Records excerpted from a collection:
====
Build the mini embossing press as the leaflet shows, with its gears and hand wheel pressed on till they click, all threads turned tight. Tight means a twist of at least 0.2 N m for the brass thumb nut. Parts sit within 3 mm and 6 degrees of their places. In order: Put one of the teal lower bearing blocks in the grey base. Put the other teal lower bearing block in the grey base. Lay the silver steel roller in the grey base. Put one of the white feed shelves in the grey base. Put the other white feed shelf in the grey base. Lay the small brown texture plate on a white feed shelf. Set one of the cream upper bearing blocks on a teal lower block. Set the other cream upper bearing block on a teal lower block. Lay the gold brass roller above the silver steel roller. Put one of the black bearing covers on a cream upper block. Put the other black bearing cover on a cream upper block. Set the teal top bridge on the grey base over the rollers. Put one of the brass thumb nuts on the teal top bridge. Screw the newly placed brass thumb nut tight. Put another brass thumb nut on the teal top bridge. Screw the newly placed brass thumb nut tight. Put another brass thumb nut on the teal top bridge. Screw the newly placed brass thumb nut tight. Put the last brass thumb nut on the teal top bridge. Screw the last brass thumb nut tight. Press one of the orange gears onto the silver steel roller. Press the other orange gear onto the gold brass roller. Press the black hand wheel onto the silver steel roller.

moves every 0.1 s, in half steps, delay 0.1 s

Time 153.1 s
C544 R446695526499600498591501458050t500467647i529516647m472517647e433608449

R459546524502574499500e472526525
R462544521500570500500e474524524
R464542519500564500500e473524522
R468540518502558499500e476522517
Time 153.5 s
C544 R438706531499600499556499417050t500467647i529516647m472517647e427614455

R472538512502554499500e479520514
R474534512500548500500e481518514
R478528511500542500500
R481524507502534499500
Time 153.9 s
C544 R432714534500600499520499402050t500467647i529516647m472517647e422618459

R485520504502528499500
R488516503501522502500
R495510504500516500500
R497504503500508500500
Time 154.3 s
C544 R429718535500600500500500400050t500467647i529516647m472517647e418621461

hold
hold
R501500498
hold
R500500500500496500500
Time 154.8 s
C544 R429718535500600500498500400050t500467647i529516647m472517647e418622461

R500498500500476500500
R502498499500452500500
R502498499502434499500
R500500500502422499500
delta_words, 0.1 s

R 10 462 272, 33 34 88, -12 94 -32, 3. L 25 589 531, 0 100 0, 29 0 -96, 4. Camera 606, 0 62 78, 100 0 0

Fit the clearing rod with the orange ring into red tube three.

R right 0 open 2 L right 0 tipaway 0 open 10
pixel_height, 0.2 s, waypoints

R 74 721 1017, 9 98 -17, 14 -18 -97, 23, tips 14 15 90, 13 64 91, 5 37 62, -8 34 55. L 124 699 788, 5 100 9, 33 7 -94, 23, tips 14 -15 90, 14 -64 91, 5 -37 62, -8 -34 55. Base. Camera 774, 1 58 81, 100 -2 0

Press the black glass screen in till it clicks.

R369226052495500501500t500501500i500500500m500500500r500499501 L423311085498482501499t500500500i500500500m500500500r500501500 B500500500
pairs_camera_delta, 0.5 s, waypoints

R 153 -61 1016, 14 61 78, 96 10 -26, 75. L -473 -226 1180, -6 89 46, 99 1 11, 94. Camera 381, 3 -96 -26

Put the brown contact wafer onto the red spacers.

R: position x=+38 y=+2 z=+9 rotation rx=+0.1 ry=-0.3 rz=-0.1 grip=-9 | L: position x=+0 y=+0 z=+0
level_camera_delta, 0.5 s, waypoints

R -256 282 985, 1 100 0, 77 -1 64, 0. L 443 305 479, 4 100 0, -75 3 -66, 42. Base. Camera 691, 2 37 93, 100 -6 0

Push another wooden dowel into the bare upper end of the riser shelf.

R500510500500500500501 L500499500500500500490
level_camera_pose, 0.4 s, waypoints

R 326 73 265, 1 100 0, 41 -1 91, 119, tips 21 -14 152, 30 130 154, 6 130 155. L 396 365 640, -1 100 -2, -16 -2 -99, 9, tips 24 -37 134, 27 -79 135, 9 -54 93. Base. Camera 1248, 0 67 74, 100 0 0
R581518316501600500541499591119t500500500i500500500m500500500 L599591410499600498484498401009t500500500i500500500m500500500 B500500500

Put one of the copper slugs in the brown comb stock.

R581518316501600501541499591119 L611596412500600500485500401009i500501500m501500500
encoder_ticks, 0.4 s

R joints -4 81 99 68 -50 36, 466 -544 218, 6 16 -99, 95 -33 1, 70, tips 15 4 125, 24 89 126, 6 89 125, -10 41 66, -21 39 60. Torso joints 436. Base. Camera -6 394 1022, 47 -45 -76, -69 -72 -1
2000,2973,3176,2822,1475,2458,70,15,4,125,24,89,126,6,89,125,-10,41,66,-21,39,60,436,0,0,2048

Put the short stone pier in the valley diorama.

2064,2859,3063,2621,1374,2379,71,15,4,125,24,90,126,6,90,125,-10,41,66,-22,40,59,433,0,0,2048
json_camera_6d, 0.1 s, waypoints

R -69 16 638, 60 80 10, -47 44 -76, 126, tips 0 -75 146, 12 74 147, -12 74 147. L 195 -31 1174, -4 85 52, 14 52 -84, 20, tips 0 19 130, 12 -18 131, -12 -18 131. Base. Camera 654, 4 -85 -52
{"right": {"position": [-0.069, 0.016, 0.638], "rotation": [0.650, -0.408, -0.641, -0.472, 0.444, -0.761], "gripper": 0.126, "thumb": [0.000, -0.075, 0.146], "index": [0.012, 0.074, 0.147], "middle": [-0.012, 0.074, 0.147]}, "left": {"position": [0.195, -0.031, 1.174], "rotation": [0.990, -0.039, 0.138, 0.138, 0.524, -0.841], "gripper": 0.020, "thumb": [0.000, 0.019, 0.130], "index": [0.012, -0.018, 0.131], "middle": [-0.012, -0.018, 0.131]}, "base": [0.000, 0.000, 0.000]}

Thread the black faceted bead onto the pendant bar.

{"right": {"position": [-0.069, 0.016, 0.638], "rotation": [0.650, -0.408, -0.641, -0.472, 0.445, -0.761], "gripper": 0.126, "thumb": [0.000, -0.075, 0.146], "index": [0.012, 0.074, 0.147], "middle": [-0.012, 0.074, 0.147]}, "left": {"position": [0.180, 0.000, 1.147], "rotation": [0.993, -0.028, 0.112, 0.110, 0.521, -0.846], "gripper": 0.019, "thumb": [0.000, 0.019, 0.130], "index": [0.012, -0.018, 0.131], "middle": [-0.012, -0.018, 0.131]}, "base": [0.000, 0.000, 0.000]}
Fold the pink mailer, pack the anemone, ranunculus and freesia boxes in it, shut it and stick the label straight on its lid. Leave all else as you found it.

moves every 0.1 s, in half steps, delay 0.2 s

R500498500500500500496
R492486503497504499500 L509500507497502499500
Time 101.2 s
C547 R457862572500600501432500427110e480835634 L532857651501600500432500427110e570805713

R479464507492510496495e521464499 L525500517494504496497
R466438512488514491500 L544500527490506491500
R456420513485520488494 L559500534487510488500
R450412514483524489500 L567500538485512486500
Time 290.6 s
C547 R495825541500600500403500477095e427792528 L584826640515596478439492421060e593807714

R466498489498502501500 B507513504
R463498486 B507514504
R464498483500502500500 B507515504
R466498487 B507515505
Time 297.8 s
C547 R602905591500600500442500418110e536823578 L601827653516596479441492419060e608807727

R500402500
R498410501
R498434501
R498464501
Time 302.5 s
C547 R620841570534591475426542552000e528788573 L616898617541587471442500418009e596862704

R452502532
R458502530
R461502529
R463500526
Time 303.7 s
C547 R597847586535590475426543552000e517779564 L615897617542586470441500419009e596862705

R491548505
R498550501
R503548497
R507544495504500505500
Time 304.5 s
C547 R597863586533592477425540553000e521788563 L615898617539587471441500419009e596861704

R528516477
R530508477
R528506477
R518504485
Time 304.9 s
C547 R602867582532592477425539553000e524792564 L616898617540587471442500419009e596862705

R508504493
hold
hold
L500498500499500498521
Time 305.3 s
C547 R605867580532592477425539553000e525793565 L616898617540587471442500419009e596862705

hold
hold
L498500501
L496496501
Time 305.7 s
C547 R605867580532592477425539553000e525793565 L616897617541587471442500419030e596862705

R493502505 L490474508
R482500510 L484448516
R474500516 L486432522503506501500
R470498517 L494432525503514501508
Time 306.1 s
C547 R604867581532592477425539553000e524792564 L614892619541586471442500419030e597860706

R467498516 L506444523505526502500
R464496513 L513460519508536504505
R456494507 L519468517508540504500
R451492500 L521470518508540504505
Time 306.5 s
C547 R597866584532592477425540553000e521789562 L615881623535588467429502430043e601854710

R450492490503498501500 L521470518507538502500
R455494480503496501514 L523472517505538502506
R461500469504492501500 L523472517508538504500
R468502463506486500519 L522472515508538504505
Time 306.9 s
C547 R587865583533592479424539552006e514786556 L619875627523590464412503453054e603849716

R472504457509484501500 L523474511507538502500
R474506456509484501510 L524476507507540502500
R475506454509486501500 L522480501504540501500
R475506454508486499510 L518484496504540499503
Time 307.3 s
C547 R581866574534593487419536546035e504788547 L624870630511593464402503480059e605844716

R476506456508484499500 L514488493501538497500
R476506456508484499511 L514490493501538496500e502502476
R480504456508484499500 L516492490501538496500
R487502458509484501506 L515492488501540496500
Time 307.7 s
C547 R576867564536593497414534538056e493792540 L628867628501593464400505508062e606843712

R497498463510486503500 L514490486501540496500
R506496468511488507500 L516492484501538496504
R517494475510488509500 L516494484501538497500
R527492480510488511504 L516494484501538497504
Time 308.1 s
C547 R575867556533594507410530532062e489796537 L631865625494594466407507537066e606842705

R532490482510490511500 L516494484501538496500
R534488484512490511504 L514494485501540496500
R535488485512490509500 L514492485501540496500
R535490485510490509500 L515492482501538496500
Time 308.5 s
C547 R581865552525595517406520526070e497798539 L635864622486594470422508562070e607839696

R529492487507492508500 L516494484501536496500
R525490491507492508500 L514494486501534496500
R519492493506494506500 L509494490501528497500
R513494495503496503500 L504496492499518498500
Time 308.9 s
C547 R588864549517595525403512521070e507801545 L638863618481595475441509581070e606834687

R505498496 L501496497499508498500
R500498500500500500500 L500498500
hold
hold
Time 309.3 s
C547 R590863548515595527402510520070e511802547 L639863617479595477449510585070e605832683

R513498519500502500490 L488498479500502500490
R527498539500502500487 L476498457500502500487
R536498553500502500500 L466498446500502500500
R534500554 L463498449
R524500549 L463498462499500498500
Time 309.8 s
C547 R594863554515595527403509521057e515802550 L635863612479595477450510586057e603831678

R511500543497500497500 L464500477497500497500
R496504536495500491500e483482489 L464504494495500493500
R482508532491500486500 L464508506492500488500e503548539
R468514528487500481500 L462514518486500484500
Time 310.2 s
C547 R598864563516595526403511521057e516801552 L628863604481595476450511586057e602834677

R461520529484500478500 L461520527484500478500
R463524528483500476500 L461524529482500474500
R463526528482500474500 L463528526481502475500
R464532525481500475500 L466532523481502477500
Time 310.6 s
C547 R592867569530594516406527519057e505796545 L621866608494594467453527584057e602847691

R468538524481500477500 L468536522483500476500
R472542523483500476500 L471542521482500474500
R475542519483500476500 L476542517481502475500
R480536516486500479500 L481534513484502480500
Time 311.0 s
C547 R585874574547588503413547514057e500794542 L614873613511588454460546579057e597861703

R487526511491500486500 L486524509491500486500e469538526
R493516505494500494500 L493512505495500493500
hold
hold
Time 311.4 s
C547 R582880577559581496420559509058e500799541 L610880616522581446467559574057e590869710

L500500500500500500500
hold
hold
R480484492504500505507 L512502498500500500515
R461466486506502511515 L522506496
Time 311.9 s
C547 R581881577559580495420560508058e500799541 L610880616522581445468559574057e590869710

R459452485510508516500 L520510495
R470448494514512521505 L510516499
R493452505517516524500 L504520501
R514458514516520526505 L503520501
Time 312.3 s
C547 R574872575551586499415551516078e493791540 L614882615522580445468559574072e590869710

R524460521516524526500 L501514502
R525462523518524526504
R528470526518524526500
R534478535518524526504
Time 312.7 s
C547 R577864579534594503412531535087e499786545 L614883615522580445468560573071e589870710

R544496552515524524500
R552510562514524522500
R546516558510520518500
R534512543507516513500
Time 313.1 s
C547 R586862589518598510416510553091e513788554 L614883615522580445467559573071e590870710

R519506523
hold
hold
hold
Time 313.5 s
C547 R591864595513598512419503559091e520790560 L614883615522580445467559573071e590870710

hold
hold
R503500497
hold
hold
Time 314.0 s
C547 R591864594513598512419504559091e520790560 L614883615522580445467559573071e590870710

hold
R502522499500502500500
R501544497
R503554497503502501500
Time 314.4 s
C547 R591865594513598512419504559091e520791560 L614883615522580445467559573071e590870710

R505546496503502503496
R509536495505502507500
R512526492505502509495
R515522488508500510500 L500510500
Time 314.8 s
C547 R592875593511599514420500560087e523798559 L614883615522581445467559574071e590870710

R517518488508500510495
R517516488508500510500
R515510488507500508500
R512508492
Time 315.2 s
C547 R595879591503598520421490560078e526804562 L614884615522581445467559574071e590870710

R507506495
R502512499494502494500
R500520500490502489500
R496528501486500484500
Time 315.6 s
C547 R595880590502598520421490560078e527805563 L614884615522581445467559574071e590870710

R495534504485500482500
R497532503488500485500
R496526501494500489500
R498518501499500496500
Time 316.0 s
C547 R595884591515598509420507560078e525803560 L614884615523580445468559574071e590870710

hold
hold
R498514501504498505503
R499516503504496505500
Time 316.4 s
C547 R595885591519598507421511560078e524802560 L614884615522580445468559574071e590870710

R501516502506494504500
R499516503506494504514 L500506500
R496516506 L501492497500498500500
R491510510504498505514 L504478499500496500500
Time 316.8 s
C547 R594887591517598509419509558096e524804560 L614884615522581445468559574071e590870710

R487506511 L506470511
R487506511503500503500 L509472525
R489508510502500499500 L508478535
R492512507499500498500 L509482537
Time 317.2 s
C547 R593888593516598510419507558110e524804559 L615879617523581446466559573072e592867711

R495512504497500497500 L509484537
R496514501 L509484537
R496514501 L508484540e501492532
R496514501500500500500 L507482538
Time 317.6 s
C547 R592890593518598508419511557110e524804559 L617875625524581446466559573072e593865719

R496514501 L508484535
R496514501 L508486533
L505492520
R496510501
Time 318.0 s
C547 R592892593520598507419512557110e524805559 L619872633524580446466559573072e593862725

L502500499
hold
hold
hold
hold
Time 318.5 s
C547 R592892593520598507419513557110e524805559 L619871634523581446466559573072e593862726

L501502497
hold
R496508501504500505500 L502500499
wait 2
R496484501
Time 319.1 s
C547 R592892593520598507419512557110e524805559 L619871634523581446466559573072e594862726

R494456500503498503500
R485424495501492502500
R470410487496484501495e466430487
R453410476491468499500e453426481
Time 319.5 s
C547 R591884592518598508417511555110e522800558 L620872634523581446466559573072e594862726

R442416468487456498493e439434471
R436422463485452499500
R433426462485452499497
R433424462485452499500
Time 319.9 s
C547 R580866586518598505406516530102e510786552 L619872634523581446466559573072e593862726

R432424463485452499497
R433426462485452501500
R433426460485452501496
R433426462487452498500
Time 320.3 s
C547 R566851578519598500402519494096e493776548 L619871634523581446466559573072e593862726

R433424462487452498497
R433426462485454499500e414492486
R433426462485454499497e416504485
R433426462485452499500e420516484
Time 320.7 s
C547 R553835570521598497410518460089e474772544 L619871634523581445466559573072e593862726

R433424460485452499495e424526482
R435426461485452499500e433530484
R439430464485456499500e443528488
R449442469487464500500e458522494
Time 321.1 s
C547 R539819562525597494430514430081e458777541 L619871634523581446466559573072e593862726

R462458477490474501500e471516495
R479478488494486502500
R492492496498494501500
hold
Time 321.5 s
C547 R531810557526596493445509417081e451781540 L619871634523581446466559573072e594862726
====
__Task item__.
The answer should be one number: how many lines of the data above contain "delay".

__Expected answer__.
2